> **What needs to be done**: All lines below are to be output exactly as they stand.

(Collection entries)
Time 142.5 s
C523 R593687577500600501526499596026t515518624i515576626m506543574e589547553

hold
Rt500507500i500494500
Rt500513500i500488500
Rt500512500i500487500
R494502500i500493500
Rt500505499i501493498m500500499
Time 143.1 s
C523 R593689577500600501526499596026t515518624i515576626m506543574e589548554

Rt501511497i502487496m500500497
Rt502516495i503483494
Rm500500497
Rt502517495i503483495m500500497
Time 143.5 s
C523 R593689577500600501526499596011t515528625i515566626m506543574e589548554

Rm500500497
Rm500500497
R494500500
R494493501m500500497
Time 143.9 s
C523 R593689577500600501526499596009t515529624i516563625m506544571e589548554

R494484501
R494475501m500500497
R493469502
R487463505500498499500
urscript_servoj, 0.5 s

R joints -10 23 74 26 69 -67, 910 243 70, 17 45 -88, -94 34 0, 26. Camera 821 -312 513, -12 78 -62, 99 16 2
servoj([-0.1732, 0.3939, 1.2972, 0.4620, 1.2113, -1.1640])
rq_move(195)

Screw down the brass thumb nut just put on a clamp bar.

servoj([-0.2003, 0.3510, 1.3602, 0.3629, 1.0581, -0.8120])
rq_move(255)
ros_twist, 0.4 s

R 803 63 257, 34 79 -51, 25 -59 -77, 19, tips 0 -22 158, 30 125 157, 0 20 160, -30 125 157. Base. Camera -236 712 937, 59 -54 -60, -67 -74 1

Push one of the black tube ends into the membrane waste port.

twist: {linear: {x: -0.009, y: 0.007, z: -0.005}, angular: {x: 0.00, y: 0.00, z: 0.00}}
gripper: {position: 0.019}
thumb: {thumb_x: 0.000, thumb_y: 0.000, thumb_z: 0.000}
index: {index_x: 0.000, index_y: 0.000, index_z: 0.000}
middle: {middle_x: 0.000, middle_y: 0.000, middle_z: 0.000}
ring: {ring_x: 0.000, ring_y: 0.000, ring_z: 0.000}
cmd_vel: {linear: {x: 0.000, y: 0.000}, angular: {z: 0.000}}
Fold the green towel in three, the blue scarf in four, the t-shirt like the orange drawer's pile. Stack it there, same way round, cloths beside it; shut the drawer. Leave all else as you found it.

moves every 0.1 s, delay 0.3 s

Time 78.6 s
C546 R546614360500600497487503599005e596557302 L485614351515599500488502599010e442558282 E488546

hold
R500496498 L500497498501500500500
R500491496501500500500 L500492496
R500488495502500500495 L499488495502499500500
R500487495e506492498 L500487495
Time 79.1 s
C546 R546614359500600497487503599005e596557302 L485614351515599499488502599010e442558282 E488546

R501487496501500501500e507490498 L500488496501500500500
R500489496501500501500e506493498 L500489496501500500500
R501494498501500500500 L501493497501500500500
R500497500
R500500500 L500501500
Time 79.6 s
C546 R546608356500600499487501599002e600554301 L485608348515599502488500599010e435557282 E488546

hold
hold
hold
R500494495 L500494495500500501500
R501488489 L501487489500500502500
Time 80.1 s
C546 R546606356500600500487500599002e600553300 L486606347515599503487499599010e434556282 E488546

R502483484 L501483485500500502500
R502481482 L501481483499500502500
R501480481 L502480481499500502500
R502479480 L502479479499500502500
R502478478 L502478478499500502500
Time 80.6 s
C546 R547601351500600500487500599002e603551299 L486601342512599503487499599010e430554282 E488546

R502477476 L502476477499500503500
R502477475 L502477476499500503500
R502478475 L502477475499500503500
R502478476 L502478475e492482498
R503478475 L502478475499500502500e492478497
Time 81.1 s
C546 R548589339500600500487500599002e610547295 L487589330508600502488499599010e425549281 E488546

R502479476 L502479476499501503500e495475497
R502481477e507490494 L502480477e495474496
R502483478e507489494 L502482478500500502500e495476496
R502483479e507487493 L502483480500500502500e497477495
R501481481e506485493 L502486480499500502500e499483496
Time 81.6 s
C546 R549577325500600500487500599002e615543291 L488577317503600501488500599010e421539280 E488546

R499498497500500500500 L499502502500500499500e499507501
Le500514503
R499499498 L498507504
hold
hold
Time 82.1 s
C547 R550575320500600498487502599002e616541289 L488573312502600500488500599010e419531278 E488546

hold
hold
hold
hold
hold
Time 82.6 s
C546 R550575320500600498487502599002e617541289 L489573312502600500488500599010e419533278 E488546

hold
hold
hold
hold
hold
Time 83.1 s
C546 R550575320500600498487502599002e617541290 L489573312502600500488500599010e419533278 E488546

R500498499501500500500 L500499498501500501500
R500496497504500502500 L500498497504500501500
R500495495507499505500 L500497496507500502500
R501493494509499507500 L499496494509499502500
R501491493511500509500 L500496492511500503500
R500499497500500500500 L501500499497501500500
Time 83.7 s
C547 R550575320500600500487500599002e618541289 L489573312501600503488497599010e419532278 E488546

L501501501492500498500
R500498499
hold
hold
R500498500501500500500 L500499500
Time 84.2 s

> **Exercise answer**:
Time 142.5 s
C523 R593687577500600501526499596026t515518624i515576626m506543574e589547553

hold
Rt500507500i500494500
Rt500513500i500488500
Rt500512500i500487500
R494502500i500493500
Rt500505499i501493498m500500499
Time 143.1 s
C523 R593689577500600501526499596026t515518624i515576626m506543574e589548554

Rt501511497i502487496m500500497
Rt502516495i503483494
Rm500500497
Rt502517495i503483495m500500497
Time 143.5 s
C523 R593689577500600501526499596011t515528625i515566626m506543574e589548554

Rm500500497
Rm500500497
R494500500
R494493501m500500497
Time 143.9 s
C523 R593689577500600501526499596009t515529624i516563625m506544571e589548554

R494484501
R494475501m500500497
R493469502
R487463505500498499500
urscript_servoj, 0.5 s

R joints -10 23 74 26 69 -67, 910 243 70, 17 45 -88, -94 34 0, 26. Camera 821 -312 513, -12 78 -62, 99 16 2
servoj([-0.1732, 0.3939, 1.2972, 0.4620, 1.2113, -1.1640])
rq_move(195)

Screw down the brass thumb nut just put on a clamp bar.

servoj([-0.2003, 0.3510, 1.3602, 0.3629, 1.0581, -0.8120])
rq_move(255)
ros_twist, 0.4 s

R 803 63 257, 34 79 -51, 25 -59 -77, 19, tips 0 -22 158, 30 125 157, 0 20 160, -30 125 157. Base. Camera -236 712 937, 59 -54 -60, -67 -74 1

Push one of the black tube ends into the membrane waste port.

twist: {linear: {x: -0.009, y: 0.007, z: -0.005}, angular: {x: 0.00, y: 0.00, z: 0.00}}
gripper: {position: 0.019}
thumb: {thumb_x: 0.000, thumb_y: 0.000, thumb_z: 0.000}
index: {index_x: 0.000, index_y: 0.000, index_z: 0.000}
middle: {middle_x: 0.000, middle_y: 0.000, middle_z: 0.000}
ring: {ring_x: 0.000, ring_y: 0.000, ring_z: 0.000}
cmd_vel: {linear: {x: 0.000, y: 0.000}, angular: {z: 0.000}}
Fold the green towel in three, the blue scarf in four, the t-shirt like the orange drawer's pile. Stack it there, same way round, cloths beside it; shut the drawer. Leave all else as you found it.

moves every 0.1 s, delay 0.3 s

Time 78.6 s
C546 R546614360500600497487503599005e596557302 L485614351515599500488502599010e442558282 E488546

hold
R500496498 L500497498501500500500
R500491496501500500500 L500492496
R500488495502500500495 L499488495502499500500
R500487495e506492498 L500487495
Time 79.1 s
C546 R546614359500600497487503599005e596557302 L485614351515599499488502599010e442558282 E488546

R501487496501500501500e507490498 L500488496501500500500
R500489496501500501500e506493498 L500489496501500500500
R501494498501500500500 L501493497501500500500
R500497500
R500500500 L500501500
Time 79.6 s
C546 R546608356500600499487501599002e600554301 L485608348515599502488500599010e435557282 E488546

hold
hold
hold
R500494495 L500494495500500501500
R501488489 L501487489500500502500
Time 80.1 s
C546 R546606356500600500487500599002e600553300 L486606347515599503487499599010e434556282 E488546

R502483484 L501483485500500502500
R502481482 L501481483499500502500
R501480481 L502480481499500502500
R502479480 L502479479499500502500
R502478478 L502478478499500502500
Time 80.6 s
C546 R547601351500600500487500599002e603551299 L486601342512599503487499599010e430554282 E488546

R502477476 L502476477499500503500
R502477475 L502477476499500503500
R502478475 L502477475499500503500
R502478476 L502478475e492482498
R503478475 L502478475499500502500e492478497
Time 81.1 s
C546 R548589339500600500487500599002e610547295 L487589330508600502488499599010e425549281 E488546

R502479476 L502479476499501503500e495475497
R502481477e507490494 L502480477e495474496
R502483478e507489494 L502482478500500502500e495476496
R502483479e507487493 L502483480500500502500e497477495
R501481481e506485493 L502486480499500502500e499483496
Time 81.6 s
C546 R549577325500600500487500599002e615543291 L488577317503600501488500599010e421539280 E488546

R499498497500500500500 L499502502500500499500e499507501
Le500514503
R499499498 L498507504
hold
hold
Time 82.1 s
C547 R550575320500600498487502599002e616541289 L488573312502600500488500599010e419531278 E488546

hold
hold
hold
hold
hold
Time 82.6 s
C546 R550575320500600498487502599002e617541289 L489573312502600500488500599010e419533278 E488546

hold
hold
hold
hold
hold
Time 83.1 s
C546 R550575320500600498487502599002e617541290 L489573312502600500488500599010e419533278 E488546

R500498499501500500500 L500499498501500501500
R500496497504500502500 L500498497504500501500
R500495495507499505500 L500497496507500502500
R501493494509499507500 L499496494509499502500
R501491493511500509500 L500496492511500503500
R500499497500500500500 L501500499497501500500
Time 83.7 s
C547 R550575320500600500487500599002e618541289 L489573312501600503488497599010e419532278 E488546

L501501501492500498500
R500498499
hold
hold
R500498500501500500500 L500499500
Time 84.2 s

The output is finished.